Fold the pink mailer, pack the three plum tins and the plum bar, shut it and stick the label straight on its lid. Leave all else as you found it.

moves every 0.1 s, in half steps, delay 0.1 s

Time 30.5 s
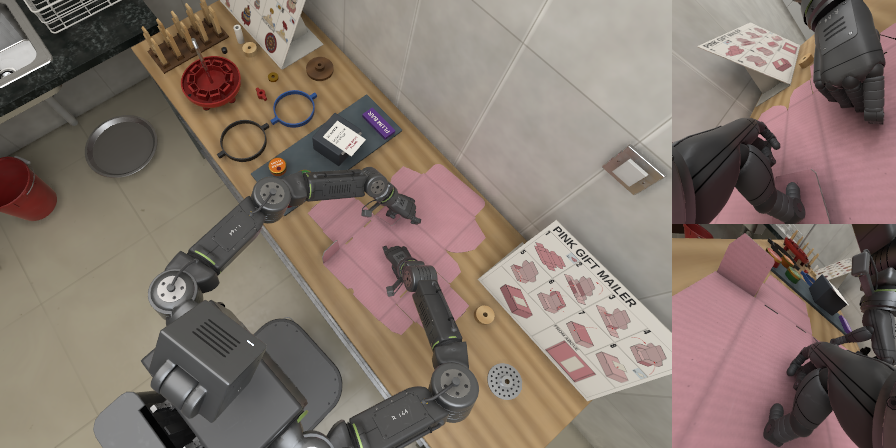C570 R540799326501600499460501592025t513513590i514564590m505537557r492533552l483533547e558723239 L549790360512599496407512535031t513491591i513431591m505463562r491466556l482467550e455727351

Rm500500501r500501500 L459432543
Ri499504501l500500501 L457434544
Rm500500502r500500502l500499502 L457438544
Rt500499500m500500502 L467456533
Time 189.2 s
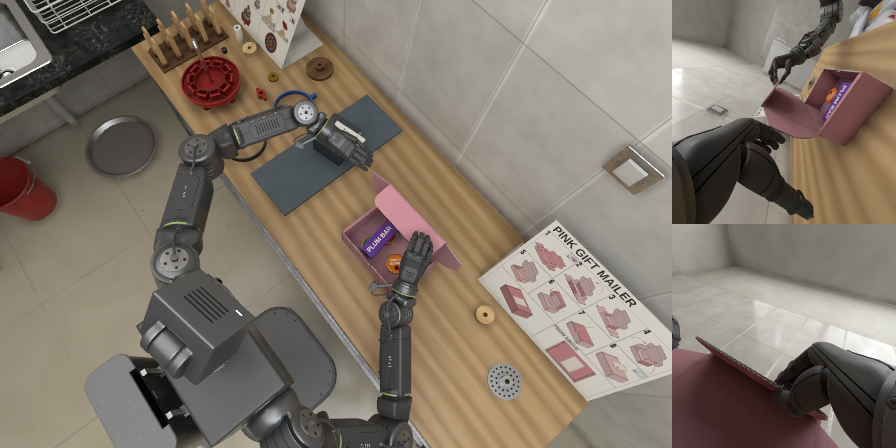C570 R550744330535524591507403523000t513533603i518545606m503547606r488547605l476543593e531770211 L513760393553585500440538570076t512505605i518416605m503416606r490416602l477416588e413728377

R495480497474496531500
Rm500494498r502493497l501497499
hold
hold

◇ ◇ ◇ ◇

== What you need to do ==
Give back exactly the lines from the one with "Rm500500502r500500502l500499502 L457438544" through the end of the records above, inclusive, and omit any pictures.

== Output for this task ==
Rm500500502r500500502l500499502 L457438544
Rt500499500m500500502 L467456533
Time 189.2 s
C570 R550744330535524591507403523000t513533603i518545606m503547606r488547605l476543593e531770211 L513760393553585500440538570076t512505605i518416605m503416606r490416602l477416588e413728377

R495480497474496531500
Rm500494498r502493497l501497499
hold
hold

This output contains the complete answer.